Zukünftige Wertsysteme müssen sehr konkret formuliert werden, sie müssen leicht verständliche Anweisungen zu praktischem Handeln ermöglichen und haben nichts zu tun mit Kalendersprüchen etwa der Art: “Edel sei der Mensch.” Der Mensch der Zukunft soll die Möglichkeit haben, in persönlicher Freiheit Denk- und Verhaltensformen zu entwickeln, die bisher unbekannt waren und so den Bereich menschlichen Erlebens vergrößern. Diese Freiheit darf nur dort eingeschränkt werden, wo die Existenz und Freiheit anderer Menschen geschädigt wird.

Wer sind die Betroffenen?

(Morscher, Edgar: Ethik und Technik. In: Neumaier (Hrsg.): Wissen und Gewissen, 1986)

Nicht nur die derzeit Lebenden sind von Entscheidungen und Entwicklungen heute betroffen, sondern auch die zukünftigen Generationen. Diese müssen daher in unsere ethischen Überlegungen mit eingebunden werden.

Außerdem sind nicht nur wir Menschen davon betroffen, sondern auch nicht-menschliche Lebewesen (Tiere und Pfianzen) [...]. Neben [...] “Einzelwesen” der Natur treten auch noch ganze Systeme wie Tierarten, Landschaften, Biotope usw. Auch sie sind als mögliche Betroffene in ethische Überlegungen mit einzubeziehen.

Das ist ein neuer Aspekt der heutigen Ethik gegenüber der früheren, die eindeutig anthropozentrisch war und alle moralischen Fragen ausschließlich auf den Menschen zugeschnitten und von ihm her beurteilt hat. Nunmehr werden auch nicht-menschliche Wesen, insbesondere Tiere als moralische Objekte aufgefasst.

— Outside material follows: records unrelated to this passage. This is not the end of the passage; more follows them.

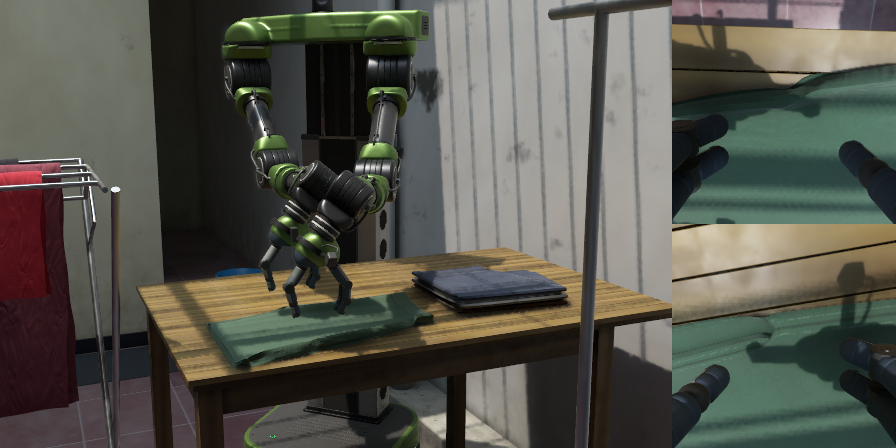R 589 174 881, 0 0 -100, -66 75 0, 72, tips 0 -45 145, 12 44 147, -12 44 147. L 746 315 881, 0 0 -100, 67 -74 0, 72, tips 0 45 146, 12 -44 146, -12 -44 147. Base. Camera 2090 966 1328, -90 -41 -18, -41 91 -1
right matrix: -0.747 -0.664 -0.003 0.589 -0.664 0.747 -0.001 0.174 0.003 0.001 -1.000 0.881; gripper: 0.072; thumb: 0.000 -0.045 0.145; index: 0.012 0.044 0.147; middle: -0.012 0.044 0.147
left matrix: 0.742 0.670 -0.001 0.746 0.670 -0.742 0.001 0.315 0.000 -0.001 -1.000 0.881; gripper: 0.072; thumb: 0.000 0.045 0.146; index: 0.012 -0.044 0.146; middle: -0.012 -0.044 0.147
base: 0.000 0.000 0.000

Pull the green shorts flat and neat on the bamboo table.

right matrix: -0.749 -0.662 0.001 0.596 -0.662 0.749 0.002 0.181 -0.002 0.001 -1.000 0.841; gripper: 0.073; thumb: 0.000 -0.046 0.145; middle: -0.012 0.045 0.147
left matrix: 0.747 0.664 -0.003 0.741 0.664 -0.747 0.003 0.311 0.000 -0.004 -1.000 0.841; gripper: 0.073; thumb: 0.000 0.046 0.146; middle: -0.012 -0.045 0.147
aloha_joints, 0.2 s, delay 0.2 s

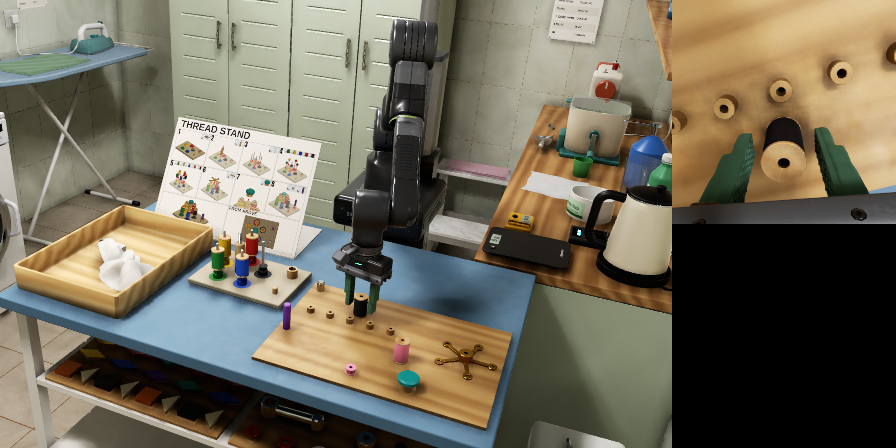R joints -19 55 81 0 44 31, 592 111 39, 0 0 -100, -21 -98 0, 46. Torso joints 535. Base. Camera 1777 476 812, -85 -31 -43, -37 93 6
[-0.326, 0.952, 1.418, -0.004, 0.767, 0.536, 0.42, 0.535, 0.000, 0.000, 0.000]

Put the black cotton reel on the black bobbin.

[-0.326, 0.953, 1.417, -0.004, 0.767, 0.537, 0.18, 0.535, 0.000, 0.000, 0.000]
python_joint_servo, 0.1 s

Dazu kommt noch ein weiterer grundsätzlicher Schritt, der die Lösung von der alten, anthropozentrischen Ethik vervollständigt: Die Einbeziehung der Tiere und anderer nicht-menschlicher Lebewesen erfolgte zunächst nur im Hinblick darauf, dass sie dem Menschen nützen oder ihn erfreuen und dadurch zu seinem körperlichen sowie geistig-emotionellen Wohlbefinden beitragen. So erhielten Tiere und andere nicht-menschliche Wesen zwar einen Stellenwert in der Ethik, die aber im Kern zunächst immer noch anthropozentrisch blieb: Nicht-menschliche Naturwesen verdanken hierbei nämlich ihren moralischen Wert letztlich doch wieder dem Menschen; einzelne Tiere und Pflanzen sowie ganze Arten erscheinen als erhaltenswert und bekommen deshalb einen moralischen Status, weil wir uns - wenn wir sie schon nicht für uns nützen - wenigstens an ihnen erfreuen können und auch unseren Nachfahren dieses Erlebnis nicht vorenthalten wollen. Der wirklich entscheidende Schritt besteht aber darin, auch ein nicht-menschliches Naturwesen als moralisches Subjekt sui generis1) zu betrachten, dem unabhängig von Nutzen und Freude, die es den Menschen beschert, moralische Rechte einfach deshafb zukommen, weil es gewisse Eigenschaften hat wie etwa: leidensfähig zu sein, bis zu einem gewissen Grad Bewusstsein entwickelt zu haben usw.